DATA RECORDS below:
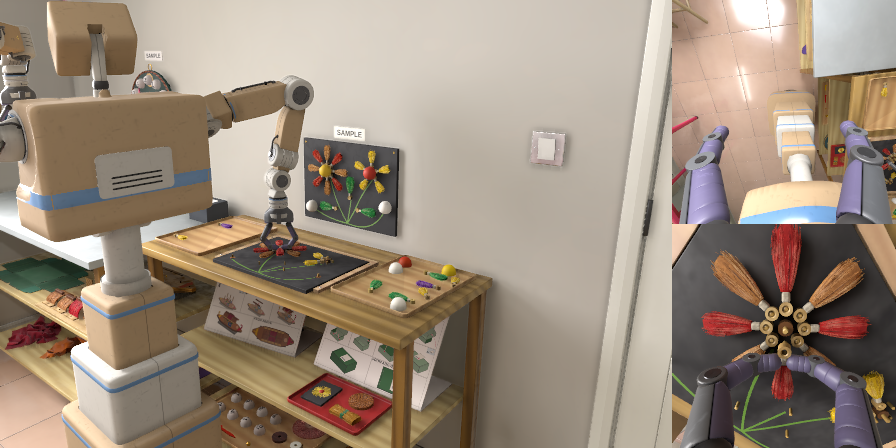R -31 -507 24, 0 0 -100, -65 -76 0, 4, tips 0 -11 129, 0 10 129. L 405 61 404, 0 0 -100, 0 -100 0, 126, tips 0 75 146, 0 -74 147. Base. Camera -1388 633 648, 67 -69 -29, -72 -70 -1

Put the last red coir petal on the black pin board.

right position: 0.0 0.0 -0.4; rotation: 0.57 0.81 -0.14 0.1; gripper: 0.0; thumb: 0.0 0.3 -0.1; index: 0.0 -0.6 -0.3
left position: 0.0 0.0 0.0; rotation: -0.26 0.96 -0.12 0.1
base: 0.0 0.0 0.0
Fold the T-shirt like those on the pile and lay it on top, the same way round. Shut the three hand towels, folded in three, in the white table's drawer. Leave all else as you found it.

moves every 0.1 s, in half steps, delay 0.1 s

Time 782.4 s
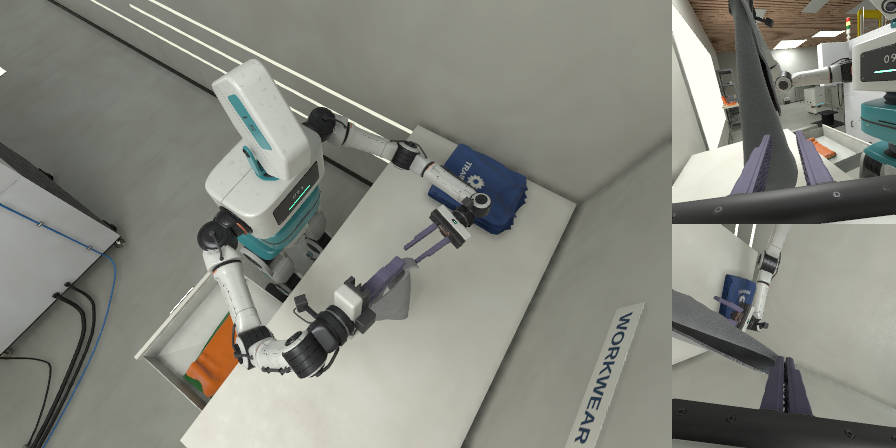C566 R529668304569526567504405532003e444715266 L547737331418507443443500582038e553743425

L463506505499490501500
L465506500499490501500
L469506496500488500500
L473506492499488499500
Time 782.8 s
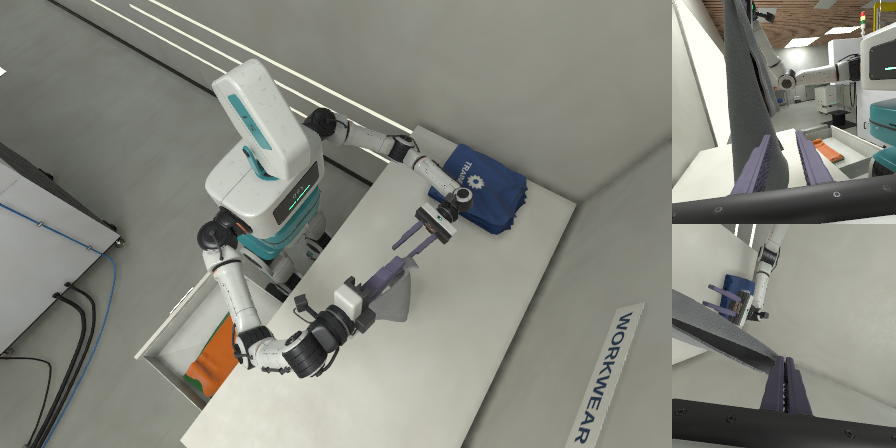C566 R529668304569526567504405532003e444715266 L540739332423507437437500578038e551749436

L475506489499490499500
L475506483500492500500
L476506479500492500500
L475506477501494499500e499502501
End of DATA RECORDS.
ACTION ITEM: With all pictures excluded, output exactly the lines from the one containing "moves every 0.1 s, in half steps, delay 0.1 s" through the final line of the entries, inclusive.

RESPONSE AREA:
moves every 0.1 s, in half steps, delay 0.1 s

Time 782.4 s
C566 R529668304569526567504405532003e444715266 L547737331418507443443500582038e553743425

L463506505499490501500
L465506500499490501500
L469506496500488500500
L473506492499488499500
Time 782.8 s
C566 R529668304569526567504405532003e444715266 L540739332423507437437500578038e551749436

L475506489499490499500
L475506483500492500500
L476506479500492500500
L475506477501494499500e499502501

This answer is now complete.